- Born: 1941 (age 84–85) England
- Education: Self-taught
- Known for: Painting

= Michael John Hunt =

English painter

Michael John Hunt is an English figurative painter and etcher.

==Life==

Born in England 1941, Hunt is entirely self-taught. He creates his pictures with layered acrylics and glazes.

==Paintings==

Hunt is known mainly for his still lifes, which are often depictions of intimate interiors both grand and rustic. The scenes are characteristically adorned with familiar objects, particularly empty chairs, dramatically illuminated by a specific light source emanating from a window or doorway. Like the Dutch masters, the surfaces in his paintings are pristine, allowing for the demonstration of technical proficiency though realistic lighting effects such as shadows and reflections.

==Exhibitions==

He has work permanently on view at The Hunt Gallery in England and the Eleanor Ettinger Gallery in New York. He has also participated in The Royal Academy Summer Exhibition for 6 years, the Paris Salon, National Art Collection Fund and the Society of Equestrian Artists.

==Collections==

- Lord and Lady Northbourne
- Princess Michael of Kent
- University of Kent
- Pfizer, Inc.
- Royal Marines School of Music
- Dr. T.E. Westerterp
- The Town Museum, Venlo, Netherlands

===Winterthur Museum===
As of 2012, Hunt is creating a collection of paintings of the Winterthur Museum featuring the rooms, spaces, and grounds. The project began in 1996 and is still in progress.
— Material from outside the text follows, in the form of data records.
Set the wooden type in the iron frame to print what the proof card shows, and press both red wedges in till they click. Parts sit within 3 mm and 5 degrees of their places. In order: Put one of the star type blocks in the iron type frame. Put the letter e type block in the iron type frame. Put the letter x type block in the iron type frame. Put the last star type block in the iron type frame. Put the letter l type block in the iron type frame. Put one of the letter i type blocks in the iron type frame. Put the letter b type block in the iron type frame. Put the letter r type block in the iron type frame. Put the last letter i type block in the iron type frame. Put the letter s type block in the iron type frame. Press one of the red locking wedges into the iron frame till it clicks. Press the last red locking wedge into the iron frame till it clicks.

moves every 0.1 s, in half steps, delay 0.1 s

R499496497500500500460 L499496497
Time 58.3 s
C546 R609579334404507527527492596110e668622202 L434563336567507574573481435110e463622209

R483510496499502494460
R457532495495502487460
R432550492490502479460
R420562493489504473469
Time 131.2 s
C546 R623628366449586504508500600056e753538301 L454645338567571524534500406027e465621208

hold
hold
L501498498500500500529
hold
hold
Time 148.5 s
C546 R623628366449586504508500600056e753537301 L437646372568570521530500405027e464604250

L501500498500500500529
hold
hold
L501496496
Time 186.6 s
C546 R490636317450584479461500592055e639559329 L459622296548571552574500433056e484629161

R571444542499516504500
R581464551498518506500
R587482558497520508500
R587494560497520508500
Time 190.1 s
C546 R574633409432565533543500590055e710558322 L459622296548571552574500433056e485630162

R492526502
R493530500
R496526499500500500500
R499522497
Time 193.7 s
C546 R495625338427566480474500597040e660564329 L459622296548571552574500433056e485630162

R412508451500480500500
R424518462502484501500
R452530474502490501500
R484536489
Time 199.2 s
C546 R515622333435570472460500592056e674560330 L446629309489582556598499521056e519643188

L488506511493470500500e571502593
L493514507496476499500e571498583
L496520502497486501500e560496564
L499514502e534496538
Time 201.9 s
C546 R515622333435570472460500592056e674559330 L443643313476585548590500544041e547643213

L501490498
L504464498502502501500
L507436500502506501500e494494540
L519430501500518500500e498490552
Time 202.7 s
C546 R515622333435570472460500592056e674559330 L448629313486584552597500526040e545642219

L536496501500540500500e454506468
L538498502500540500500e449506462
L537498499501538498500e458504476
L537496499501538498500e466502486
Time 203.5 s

In order to maintain the integrity of the collection, none of the original paintings have been sold. However, Hunt has decided to publish these paintings in limited editions of fine art prints. The Hunt Gallery has announced that the proceeds from sales of these prints will go to the Winterthur Museum.

===Wynkoop House===
Hunt is currently creating a collection of paintings of Wynkoop House. None of these paintings are currently available for sale.